Gendered gaze—don’t know too much about this at the moment—know it is upcoming

somewhere along this course; but the flâneur as male, seems to suggest this idea?

Interesting journal article which explains this concept of the ‘gendered gaze’ and which

needs to be remembered for later is: Wilson, E. (1992) The Invisible Flâneur. New Left

Review. 1/191. [Imported into Papers app.]

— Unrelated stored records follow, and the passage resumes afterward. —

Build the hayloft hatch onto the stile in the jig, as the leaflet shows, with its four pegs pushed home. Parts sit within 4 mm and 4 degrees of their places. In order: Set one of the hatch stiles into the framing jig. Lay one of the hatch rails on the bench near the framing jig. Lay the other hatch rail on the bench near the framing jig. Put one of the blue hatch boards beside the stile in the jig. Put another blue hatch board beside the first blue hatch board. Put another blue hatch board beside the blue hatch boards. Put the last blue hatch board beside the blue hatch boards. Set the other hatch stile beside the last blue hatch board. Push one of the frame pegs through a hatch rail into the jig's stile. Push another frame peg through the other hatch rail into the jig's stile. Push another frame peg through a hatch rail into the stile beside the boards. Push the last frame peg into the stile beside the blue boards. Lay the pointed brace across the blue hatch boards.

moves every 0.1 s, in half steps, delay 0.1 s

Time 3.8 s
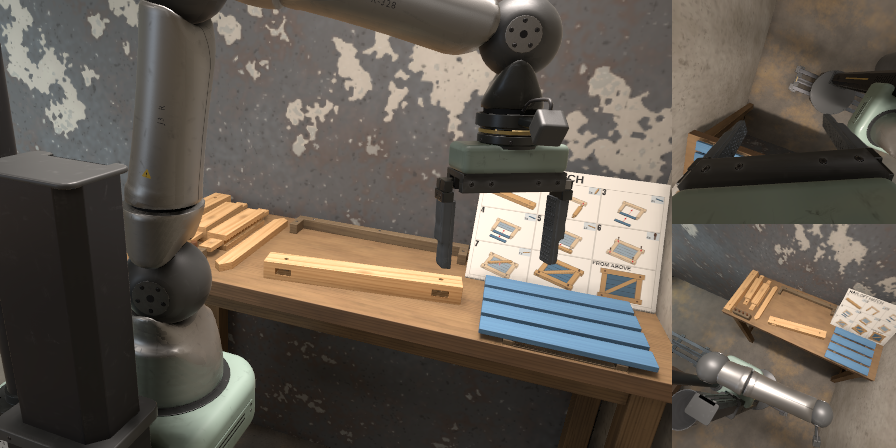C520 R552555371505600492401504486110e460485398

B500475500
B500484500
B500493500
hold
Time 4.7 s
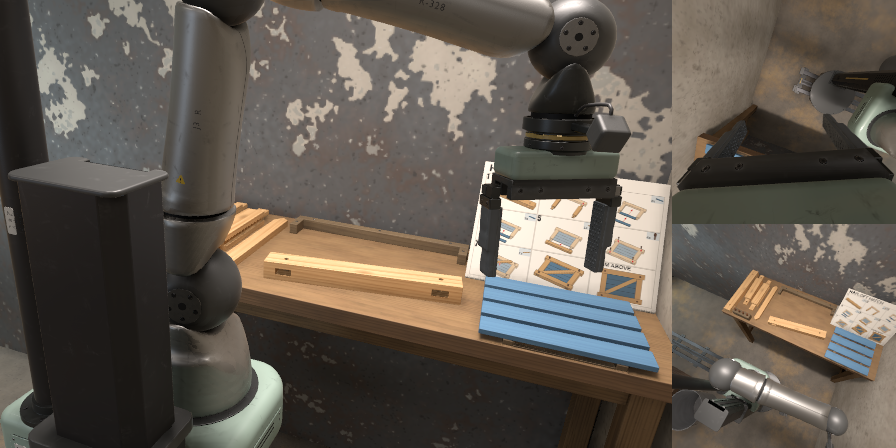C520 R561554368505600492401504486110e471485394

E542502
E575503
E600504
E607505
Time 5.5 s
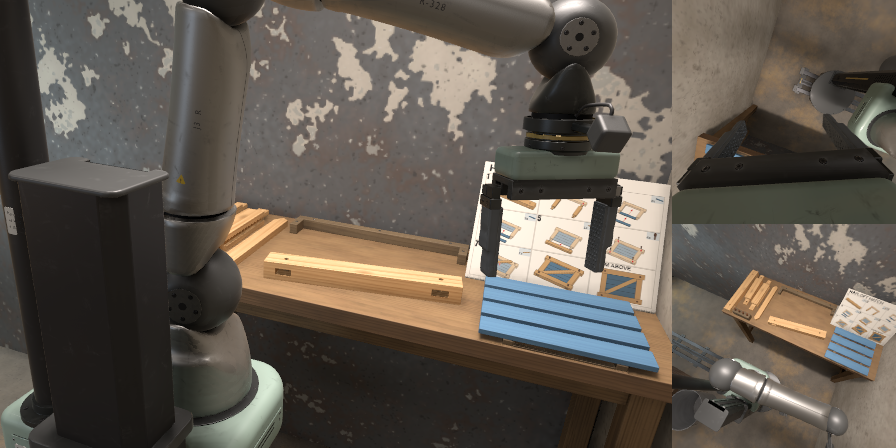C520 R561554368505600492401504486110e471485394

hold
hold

Possible problem with the notes regarding the period of the flâneur—suggests that the

flâneur developed at same time as development of the department store [maybe I am

misinterpreting notes?]—but from what I have read thus far, flâneur existed from early

1800s, department stores mid-to-late 1800s; and thinking that Benjamin saw department

stores, mass-production, consumerism and commodification as factors leading to the

death of the flâneur?

Whether or not the concept of female flâneur/ flâneuse use was possible in terms of the

way that Baudelaire saw the role of the flâneur and the structure of society at the time of

writing—the ‘decent’ woman was very much confined to the private space—the public

space was the realm of the male and the prostitute or courtesan—Wolff, Pollock. Coming

to terms with the concept that females at this time “had no status”—this came to them

from the status of the male who accompanied them—therefore there could be no female

flâneuse in the nineteenth century??